How to Measure Wind Damage

Wind damage is caused by any weather system with winds of at least 35 mph. Powerful drafts of wind shoot down from the tops of storms and pummel outwards when they reach the earth’s surface. The sheer velocity of these winds can cause massive amounts of damage to buildings and structures caught in its path. Winds traveling in one direction can spread debris along a lengthy stretch of land, while other types of wind swirl around, creating swaths of chaos in every direction.

In fact, hurricanes and tornadoes are destructive because of the incredible wind speeds these types of storms produce. Thunderstorms, hailstorms, and low-pressure systems also cause massive amounts of wind damage every year by producing downdrafts and microbursts with speeds in excess of 58 mph. After a storm, wind damage is classified as one of the following measurements on the Fujita scale (also known as the F-scale):

  • EF-0) Winds stay below 85 miles per hour, and produce light damage. Roofing shingles, side paneling, and chimney stacks can be damaged. Tree branches sometimes snap, and shallow-rooted trees topple over.
  • EF-1) Winds reach speeds of 86-110 mph, resulting in moderate damage. Roof surfaces are more damaged, flagpoles bent or destroyed, and larger trees can be uprooted.
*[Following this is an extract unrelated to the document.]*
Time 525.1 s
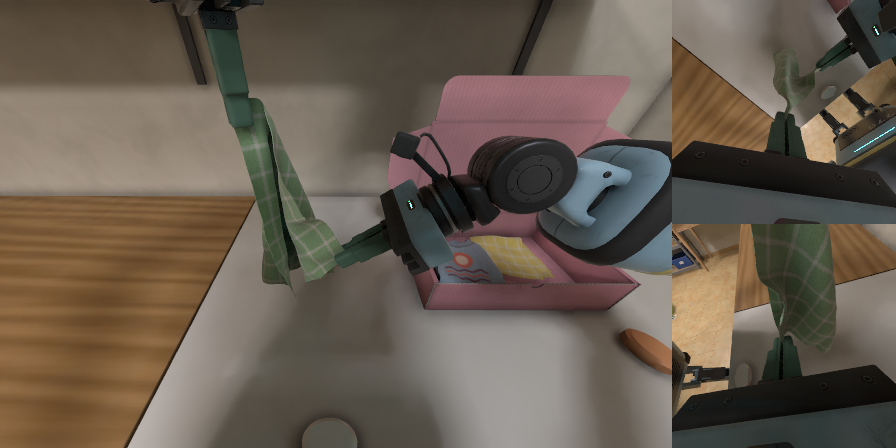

Mobile homes are at risk of being pushed off their foundations and knocked over. Moving vehicles in this type of storm are pushed around.
  • EF-2) Winds of 111-135 mph, classified as considerable damage. At this level, entire roofs are potentially ripped off the frame of the house, while mobile homes are demolished. Parked vehicles caught in this storm are flipped, large trees snapped or uprooted, and objects begin to fly around.
  • EF-3) Winds between 136-165 mph, creating severe damage. Roofs and walls are torn apart from even well-constructed houses, while vehicles are lifted and thrown around. Trains are overturned at this wind speed, and large trees are easily uprooted.
  • EF-4) Winds sustain 16 -200 mph, causing devastating damage. Large buildings are damaged in large sections, well-constructed houses are destroyed, and weaker buildings are reduced to debris. Large, flying projectiles are flung around in these winds.
  • EF-5) Winds peak at over 200 mph, producing incredible damage. Nothing is safe from this level of wind. Reinforced structures are leveled, with nothing left but the foundation. Projectiles as large as several thousand pounds fly effortlessly through the air in excess of 300 feet. Trees are ripped apart, and nearly everything is destroyed.
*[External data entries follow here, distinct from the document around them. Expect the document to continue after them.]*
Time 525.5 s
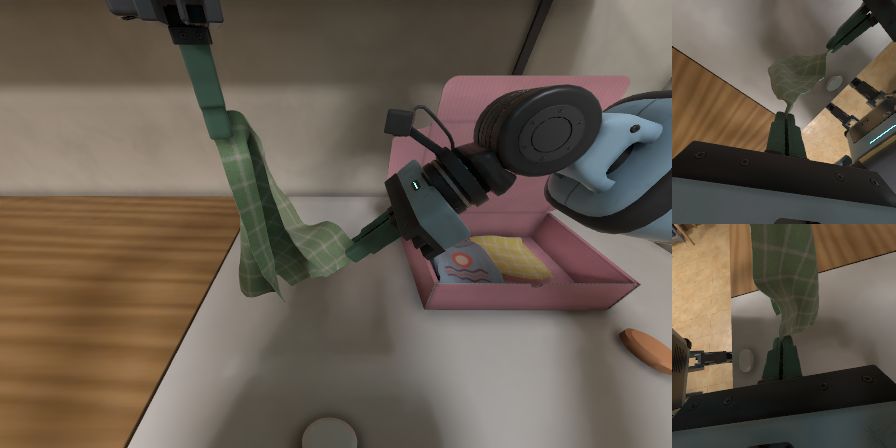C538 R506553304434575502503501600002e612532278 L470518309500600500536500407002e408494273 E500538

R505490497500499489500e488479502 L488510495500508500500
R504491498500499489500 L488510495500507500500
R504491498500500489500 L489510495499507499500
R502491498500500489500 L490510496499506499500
Amazingly, these numbers only represent what experts predict wind speeds reach for three-second gusts. Unable to measure these speeds with stationary equipment, the values are based on levels of damage observed during and after the storm. The United States has the greatest number of tornadoes of any other country in the world, with more than 1,000 reported each year.

If you find yourself caught in the path of a tornado, take cover immediately, and do not leave your home. Although the actual wind speeds may be calculated using educated predictions, the damage sustained from these storms is very real.